A team of researchers at Kaiser Permanente and the University of California, San Francisco (UCSF) has identified a significant relationship between mortality and the length of telomeres, the stretches of DNA that protect the ends of chromosomes, according to a presentation on Nov. 8 at the American Society of Human Genetics 2012 meeting in San Francisco.
While a reduction in telomere length is regarded as a biomarker of aging, scientists have not yet determined whether it plays a direct causal role in aging-related health changes and mortality or is just a sign of aging.
In their prospective study of 100,000 multi-ethnic individuals whose average age was 63 years, the researchers determined that an association between telomere length and mortality existed and persisted even after the data were adjusted for such demographic and behavioral factors as education, smoking and alcohol consumption, said Catherine Schaefer, Ph.D., director of the Kaiser Permanente (KP) Research Program on Genes, Environment and Health (RPGEH).
Dr. Schaefer and Neil Risch, Ph.D., director of the UCSF Institute for Human Genetics, are principal investigators of the Genetic Epidemiology Research Study on Adult Health and Aging (GERA). UCSF professor and Nobel laureate Elizabeth Blackburn, Ph.D., led the research on telomere length measurement.
The telomere research, part of the GERA project, has genotyped over 675,000 markers of 100,000 KP Northern California patients and linked them with health data from their electronic medical records. To obtain DNA for genotyping and telomere measurement, the researchers collected saliva samples from the patients, who volunteered for the project and provided scientists with access to their electronic medical records.
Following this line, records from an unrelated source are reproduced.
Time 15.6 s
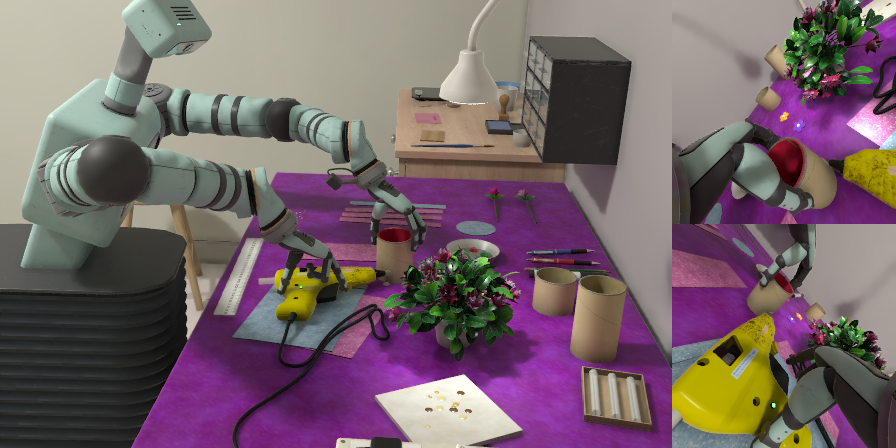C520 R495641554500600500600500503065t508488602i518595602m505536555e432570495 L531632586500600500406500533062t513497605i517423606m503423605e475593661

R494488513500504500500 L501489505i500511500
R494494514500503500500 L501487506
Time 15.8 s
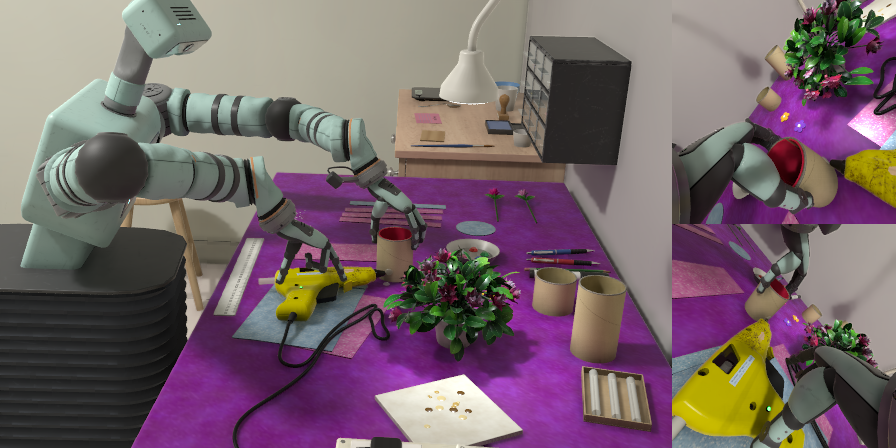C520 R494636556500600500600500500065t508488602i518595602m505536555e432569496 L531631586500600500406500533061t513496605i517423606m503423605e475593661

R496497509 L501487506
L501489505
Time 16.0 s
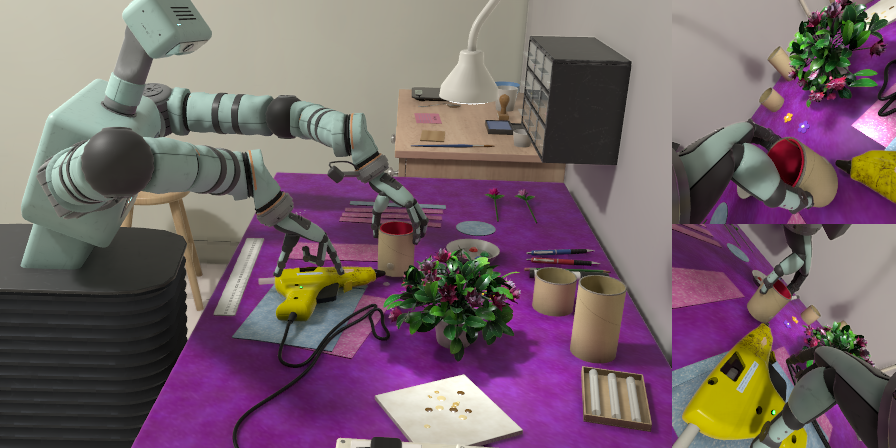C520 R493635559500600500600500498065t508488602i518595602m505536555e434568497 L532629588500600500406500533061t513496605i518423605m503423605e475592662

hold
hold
Two years prior to the saliva collection, the researchers conducted a detailed survey of the patients' demographic and behavioral factors, providing a unique opportunity to address questions of telomere epidemiology and aging.
"With these data, we examined demographic relationships with telomere length, behavioral influences and relationship of telomere length with all causes of mortality following sample collection," said Dr. Schaefer. "Although we found that shorter-than-average telomeres were prospectively associated with mortality, only those with the shortest telomeres were at increased risk of death."
Dr. Risch added, "While this could indicate a direct effect of telomere length on health, it will also be important to examine the extent of pre-existing diseases in these individuals to understand their possible role in the biological connection between telomere length and longevity."
Dr. Risch said that he and the other scientists expected to and did find that telomere length was inversely correlated with age, and women had longer telomeres than men except as young adults. All analyses controlled for age and gender.
Harvard Medical School scientist Cynthia C. Morton, Ph.D., who was not involved in the study, commented, "The GERA study is especially impressive for the large resource of DNA samples and corresponding electronic medical records available from KP patients, and for the outstanding group of scientists collaborating in the research.
"The intriguing findings on telomere length in the GERA cohort are no doubt among many yet forthcoming, prompting further investigations into the basis for ethnic differences in telomere length such as whether specific oral environmental exposures in ethnic groups might account for differences in telomere lengths in saliva DNA samples," added Dr. Morton, William Lambert Richardson Professor in Harvard's department of obstetrics, gynecology and reproductive biology.
Like several other investigations, GERA detected significantly longer telomeres among African Americans than other groups, but did not reveal a significant difference between European-Americans, Latinos and Asians.
According to the GERA results, telomere length was positively correlated with such factors as level of education and body mass index (BMI), and negatively correlated with cigarette smoking and alcohol consumption. However, telomere length was not associated with major depression or stress-related disorders, although other studies have reported an association between telomere length and depression and stressful events.
Links between shorter telomeres and risks for cardiovascular disease, diabetes, some cancers, depression, pulmonary fibrosis, vascular dementia, osteoarthritis and osteoporosis have been detected by Dr. Blackburn, one of three scientists honored with the 2009 Nobel Prize in Physiology or Medicine, and her research group as well as other labs. Telomeres are special DNA sequences attached to the ends of each of the 46 chromosomes in human cells. When telomeres become too short, cells can no longer multiply.